A decription just won't do, they insist on showing me, young and old, male and female, smelly...the lot. Please, please show the doctor not me. I don't get paid enough for this, really I don't.
I have seen boobs and bums and young and old alike, vests, T-shirts, nappys, lacey underwear and sagging grey boxers... Please no more.
I am left muttering "try this cream" whilst trying to avert my eyes and look interested but not too interested.
With my luck Brad Pitt would come in the shop........to show me his rash, and put me off for life. ( I'd tell him he caught it off Ange, or maybe George..)
The police here have had a good week when it comes to busting pot growers. They've seized quite a lot of crops.
One was growing on an island at a popular leisure spot, another was adjoining a remote camp site at the same leisure spot, and one was growing in amongst a farmers cane crop.
The police comment....We don't usually get many seizures at this time of the year, the weather is too wet for the marijuana to grow. The larger than usual seziures this year reflect better growing practices by the marijuana growers, enabling them to grow their crop all year round.
There you go then, advances in modern agriculture are benefitting every-one.
The phone lines went out at work......again...this morning. Today the phone lines went out in the entire suburb, including a large shopping centre, which is unusual , it's usually just our shop. I reported the fault in our shop to telstra, no sorry, I attempted to report the fault.

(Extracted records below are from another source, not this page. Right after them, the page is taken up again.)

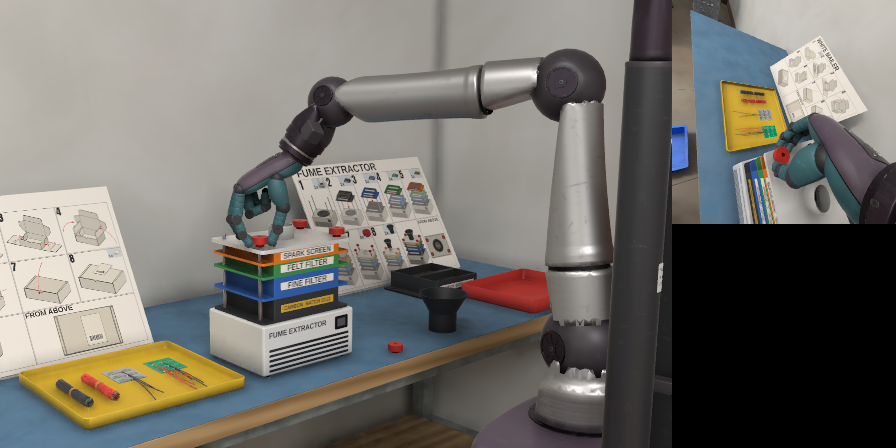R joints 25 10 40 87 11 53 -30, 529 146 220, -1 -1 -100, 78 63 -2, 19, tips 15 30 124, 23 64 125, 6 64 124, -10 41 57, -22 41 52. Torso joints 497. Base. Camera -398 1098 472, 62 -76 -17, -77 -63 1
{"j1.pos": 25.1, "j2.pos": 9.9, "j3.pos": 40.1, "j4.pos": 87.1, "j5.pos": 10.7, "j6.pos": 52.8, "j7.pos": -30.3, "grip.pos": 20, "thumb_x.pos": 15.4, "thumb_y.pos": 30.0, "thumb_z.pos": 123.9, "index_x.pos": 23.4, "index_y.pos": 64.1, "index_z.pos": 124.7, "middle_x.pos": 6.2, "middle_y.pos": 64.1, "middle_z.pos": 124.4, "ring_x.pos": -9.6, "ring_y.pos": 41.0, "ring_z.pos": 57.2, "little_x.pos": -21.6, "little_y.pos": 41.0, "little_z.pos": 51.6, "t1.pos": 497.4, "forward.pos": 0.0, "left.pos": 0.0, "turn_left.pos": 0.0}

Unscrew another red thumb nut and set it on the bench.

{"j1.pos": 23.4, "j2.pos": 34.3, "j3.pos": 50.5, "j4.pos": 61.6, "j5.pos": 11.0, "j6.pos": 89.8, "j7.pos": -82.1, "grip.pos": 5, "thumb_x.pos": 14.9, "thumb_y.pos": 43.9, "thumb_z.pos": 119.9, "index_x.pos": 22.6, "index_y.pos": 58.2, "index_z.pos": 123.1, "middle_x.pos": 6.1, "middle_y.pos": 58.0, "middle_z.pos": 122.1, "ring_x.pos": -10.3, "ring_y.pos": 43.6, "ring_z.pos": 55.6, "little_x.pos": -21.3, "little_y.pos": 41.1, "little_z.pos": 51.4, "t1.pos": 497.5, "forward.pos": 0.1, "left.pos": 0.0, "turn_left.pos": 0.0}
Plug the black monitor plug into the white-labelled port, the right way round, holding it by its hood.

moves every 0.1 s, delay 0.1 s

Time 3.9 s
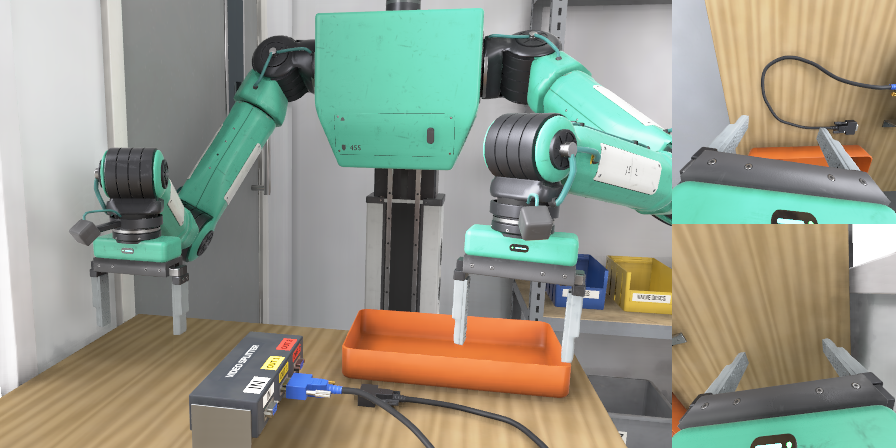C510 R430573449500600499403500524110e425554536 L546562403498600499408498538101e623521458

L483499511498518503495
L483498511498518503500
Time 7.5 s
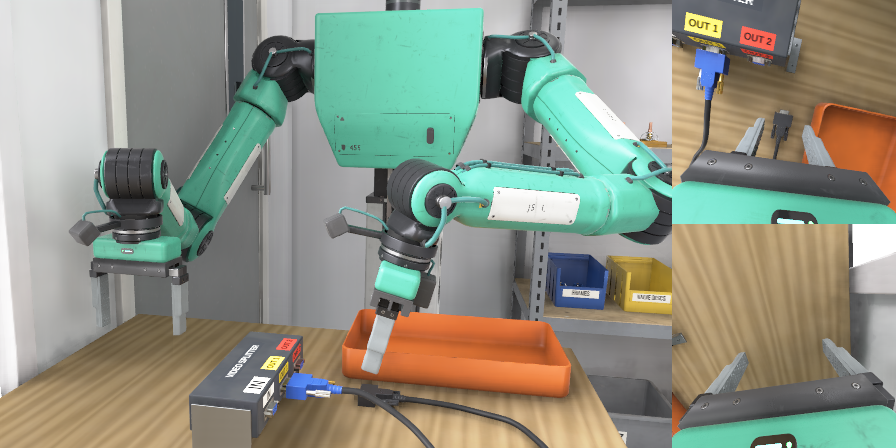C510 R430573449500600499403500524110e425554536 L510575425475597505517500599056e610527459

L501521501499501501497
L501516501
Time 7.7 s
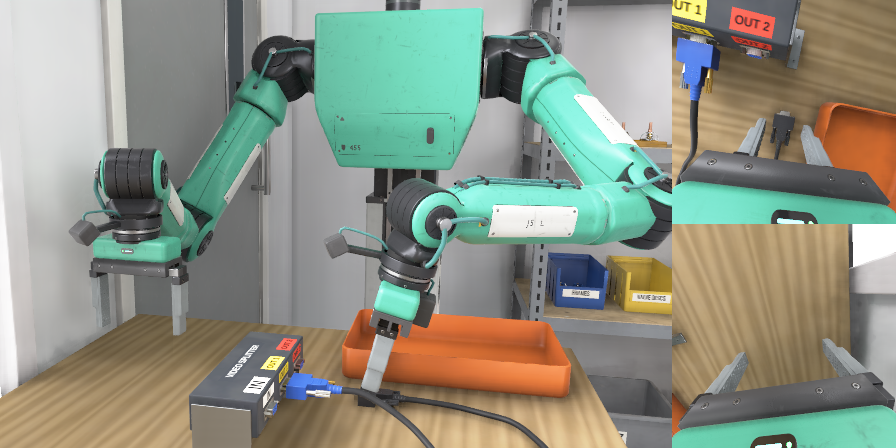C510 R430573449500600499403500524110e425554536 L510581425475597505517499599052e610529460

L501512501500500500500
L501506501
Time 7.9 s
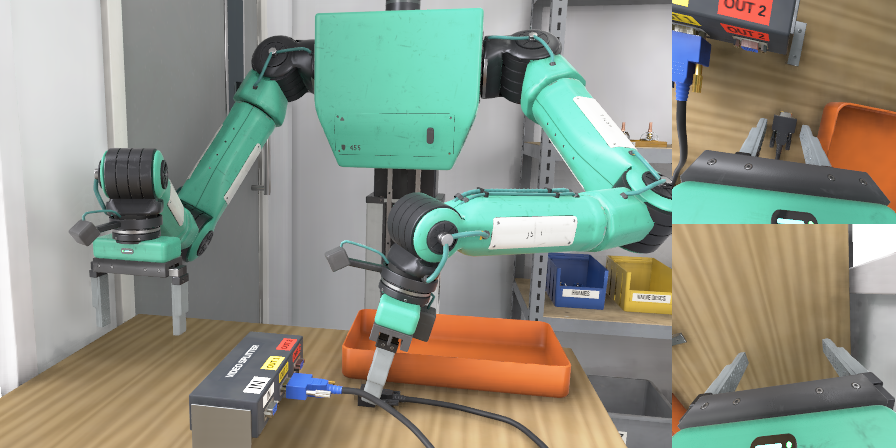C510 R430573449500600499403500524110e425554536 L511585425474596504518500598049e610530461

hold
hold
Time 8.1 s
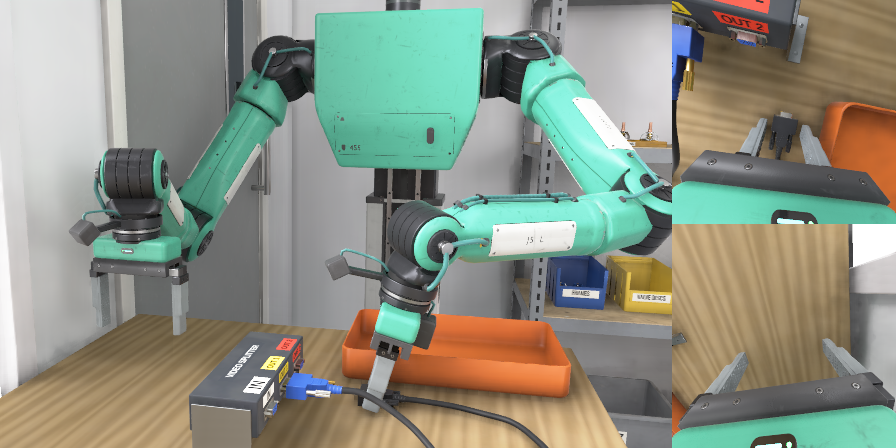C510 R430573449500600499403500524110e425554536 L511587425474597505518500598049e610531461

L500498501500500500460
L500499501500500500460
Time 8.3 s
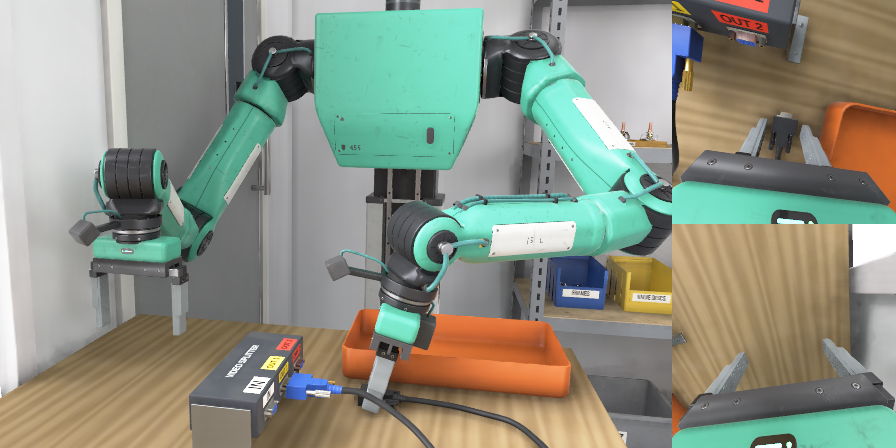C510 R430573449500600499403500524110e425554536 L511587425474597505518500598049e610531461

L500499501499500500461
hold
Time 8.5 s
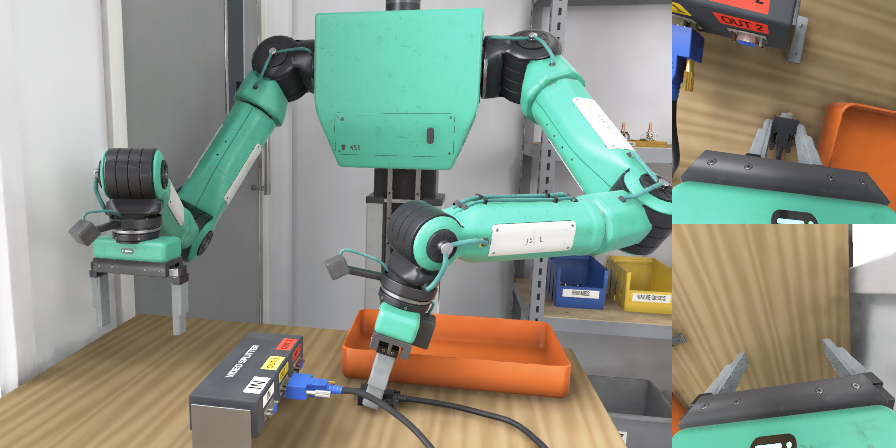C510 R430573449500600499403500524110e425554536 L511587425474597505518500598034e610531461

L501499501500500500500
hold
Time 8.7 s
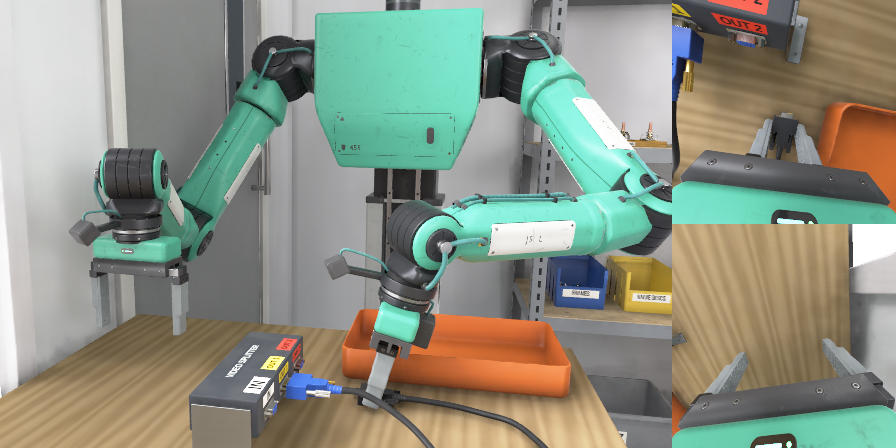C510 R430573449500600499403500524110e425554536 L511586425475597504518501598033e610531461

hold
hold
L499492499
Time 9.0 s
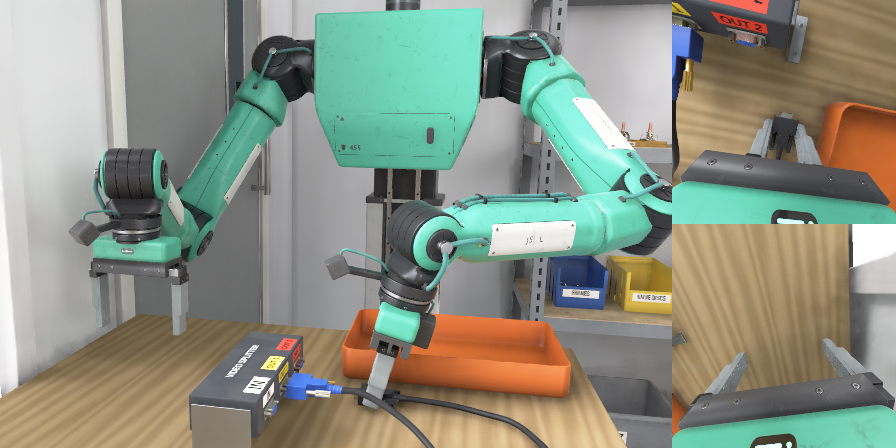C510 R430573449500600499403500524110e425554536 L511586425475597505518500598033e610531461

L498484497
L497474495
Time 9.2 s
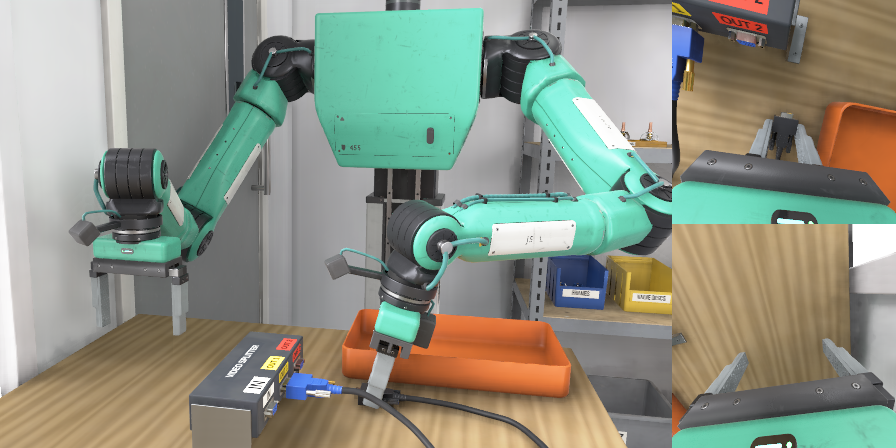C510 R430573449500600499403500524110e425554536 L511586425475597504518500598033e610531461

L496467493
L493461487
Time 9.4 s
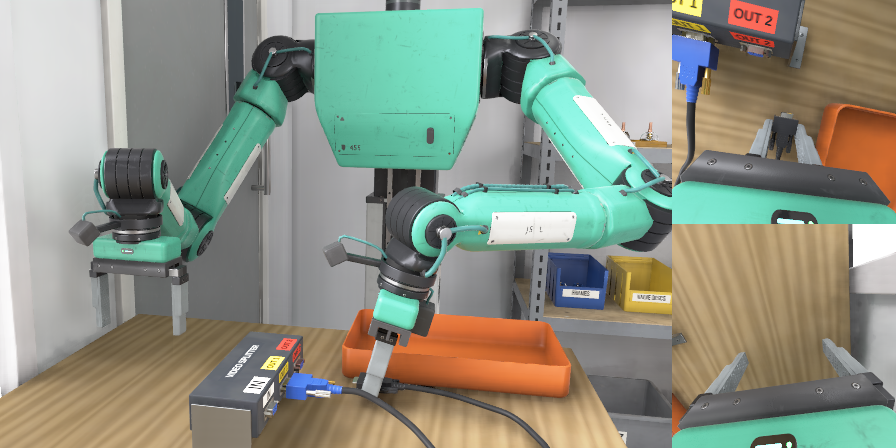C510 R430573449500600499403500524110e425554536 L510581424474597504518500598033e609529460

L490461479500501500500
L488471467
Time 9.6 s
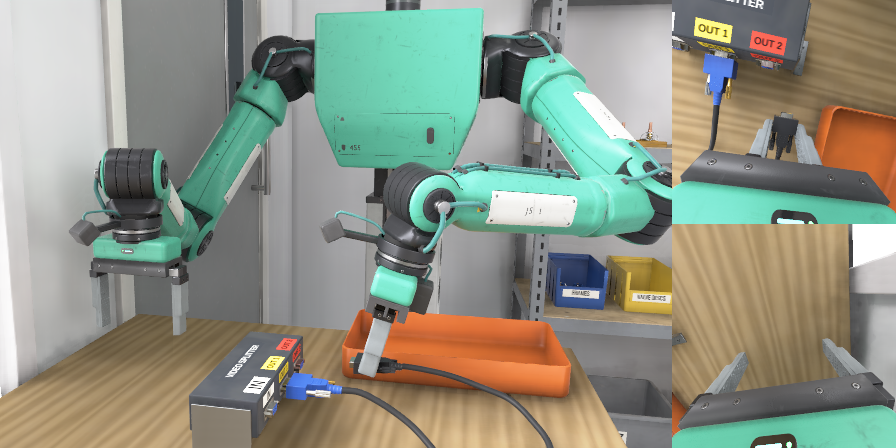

I dialled the fault line ( from my mobile) and got an automated response. Press one if you want to give us money, press two if you want to give us new business, press three if you want to tell us how good we are, press four if you want to be put on hold for fifteen minutes and then cut off. I have dealt with these automated systems before, I pressed "one, I want to give you money" .
Immediately a bright chirpy voice enquired how much money I wanted to give them and by what means. "Terribly sorry', I said, " I must have pressed the wrong button, I want to report a fault." The chirpy voice became less chirpy, sour even, and responded that I should be on hold, not talking to her. I responded that in the past this had led to an automated voice telling me to hold for service, some bad music, and a dead line. "That's right "she said , "it's the fault line."
I explained I didn't want to book a fault, but report one. Oh she said, obviously I didn't have a fault since I'd called her. I explained I was on my mobile and wanted to report a fault on a land line. This she grudgingly accepted. I told her the number and she tapped it in, muttering under her breath about having to change screens etc etc.
The next thing I heard was an automated message telling me that the fault had already been reported , and that I could expect normal service to be resumed at 7.30pm on Tuesday. ( I reported this at 8.30am Sunday).
Obviously telstra has operated a monopoly in our part of the world for far too long, the sooner we get meaningful competition the better.
The tip about automated switch boards always works though, I always press the button they advise you to press if you want to give them money. They answer that a lot quicker than any of the other lines.